Это она произнесла еле слышно. Дэлглиш сказал:
— Тогда складывается впечатление, что это было непредумышленное и ничем не мотивированное убийство. Логично предположить, что его совершил кто-то из пациентов. Но такое маловероятно, да и все вы настаиваете на этом.
— Нет! Это не мог быть кто-то из пациентов! Я уверена, ни один из них не способен совершить такое. У них нет склонности к насилию.
— И даже у мистера Типпета?
— Но это не мог быть мистер Типпет. Он в больнице.
— Мне так и сказали. Сколько сотрудников клиники знали о том, что мистер Типпет не придет сюда в эту пятницу?
— Не могу сказать. Нейгл знал, потому что ответил на звонок, а потом сообщил обо всем Энид и старшей сестре. Старшая сестра сказала мне. Понимаете, я обычно стараюсь присматривать за Типпетом, когда работаю с пациентами отделения ЛСД-терапии по пятницам. Конечно, я не могу оставить пациента больше чем на секунду, но периодически выглядываю за дверь, чтобы проверить, всели в порядке с Типпетом. Сегодня в этом не было необходимости. Бедный Типпет, он так любит творческую терапию! Миссис Баумгартен на больничном уже шесть месяцев, но мы не могли помешать Типпету приходить сюда. Он и мухи не обидит. Подло предполагать, что Типпет может иметь отношение к убийству. Подло! — В ее голосе появились нотки гнева.

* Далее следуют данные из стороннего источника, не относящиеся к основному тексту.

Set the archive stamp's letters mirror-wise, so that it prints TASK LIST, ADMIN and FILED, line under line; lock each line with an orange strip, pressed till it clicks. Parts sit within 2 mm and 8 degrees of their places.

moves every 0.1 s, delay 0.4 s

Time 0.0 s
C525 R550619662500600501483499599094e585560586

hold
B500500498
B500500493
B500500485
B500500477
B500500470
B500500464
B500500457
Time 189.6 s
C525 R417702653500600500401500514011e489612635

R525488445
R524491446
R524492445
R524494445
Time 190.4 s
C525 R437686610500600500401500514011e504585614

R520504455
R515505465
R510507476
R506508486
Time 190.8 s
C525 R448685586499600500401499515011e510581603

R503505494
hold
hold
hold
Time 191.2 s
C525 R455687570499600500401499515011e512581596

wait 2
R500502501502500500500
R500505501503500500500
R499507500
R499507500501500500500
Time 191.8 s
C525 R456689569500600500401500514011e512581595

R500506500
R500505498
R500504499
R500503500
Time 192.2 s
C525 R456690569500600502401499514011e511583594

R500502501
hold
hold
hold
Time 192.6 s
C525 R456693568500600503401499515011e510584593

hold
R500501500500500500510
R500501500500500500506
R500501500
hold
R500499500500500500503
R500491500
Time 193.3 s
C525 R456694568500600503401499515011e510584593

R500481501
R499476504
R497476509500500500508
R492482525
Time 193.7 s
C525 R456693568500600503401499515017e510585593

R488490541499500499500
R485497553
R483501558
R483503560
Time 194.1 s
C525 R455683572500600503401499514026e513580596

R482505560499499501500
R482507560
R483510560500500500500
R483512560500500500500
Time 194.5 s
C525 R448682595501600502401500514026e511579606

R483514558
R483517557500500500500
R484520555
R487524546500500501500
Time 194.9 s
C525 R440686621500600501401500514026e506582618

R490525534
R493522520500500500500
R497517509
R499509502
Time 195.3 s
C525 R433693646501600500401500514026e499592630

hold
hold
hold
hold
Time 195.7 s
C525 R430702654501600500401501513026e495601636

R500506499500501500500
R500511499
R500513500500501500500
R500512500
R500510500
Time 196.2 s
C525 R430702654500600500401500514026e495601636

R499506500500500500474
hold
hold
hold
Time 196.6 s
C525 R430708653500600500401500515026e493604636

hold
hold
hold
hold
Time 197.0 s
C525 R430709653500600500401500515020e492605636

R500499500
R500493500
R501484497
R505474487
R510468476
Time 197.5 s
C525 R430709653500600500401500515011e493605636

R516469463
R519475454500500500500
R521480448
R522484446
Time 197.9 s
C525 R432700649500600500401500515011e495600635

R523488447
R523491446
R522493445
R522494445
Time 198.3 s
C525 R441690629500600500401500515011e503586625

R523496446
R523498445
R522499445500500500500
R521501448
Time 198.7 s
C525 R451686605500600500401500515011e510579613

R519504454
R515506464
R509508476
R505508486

Дэлглиш сказал как можно мягче:
— Но никто ничего такого не предполагает. Если Типпет в больнице, а я нисколько не сомневаюсь, что это подтвердится, то он просто не мог оказаться здесь.
— Но кто-то же положил вырезанную им фигурку на тело! Если бы Типпет находился здесь, подозрение сразу пало бы на него, и он был бы страшно смущен и расстроен. Подло было так поступать. Действительно подло! — Она замолчала, едва сдерживая подступившие слезы.
Дэлглиш заметил, как она нервно сжимает пальцы, держа руки на коленях. Он тихо произнес:
— Думаю, не стоит так беспокоиться о мистере Типпете. Я хотел бы, чтобы вы хорошо подумали и рассказали мне обо всем, что произошло в клинике с того момента, как вы заступили на дежурство сегодня вечером. Не важно, что происходило с другими, меня интересует только то, что делали вы.
Сестра Болем ясно помнила все, что делала, и, поколебавшись лишь одно мгновение, изложила подробно и последовательно, что происходило с ней вечером.
Обычно по вечерам в пятницу ее обязанности состояли в том, чтобы «курировать» любого пациента, проходящего лечение лизергиновой кислотой. Она объяснила, что это метод избавления от глубоко укоренившихся комплексов, состоящий в том, чтобы пациент смог вспомнить и рассказать о проблемах, которые подавлялись в его подсознании и стали причиной его болезни. Когда сестра Болем заговорила о лечении, ее нервозность исчезла, и она, казалось, забыла о том, что разговаривает с человеком, далеким от психиатрии.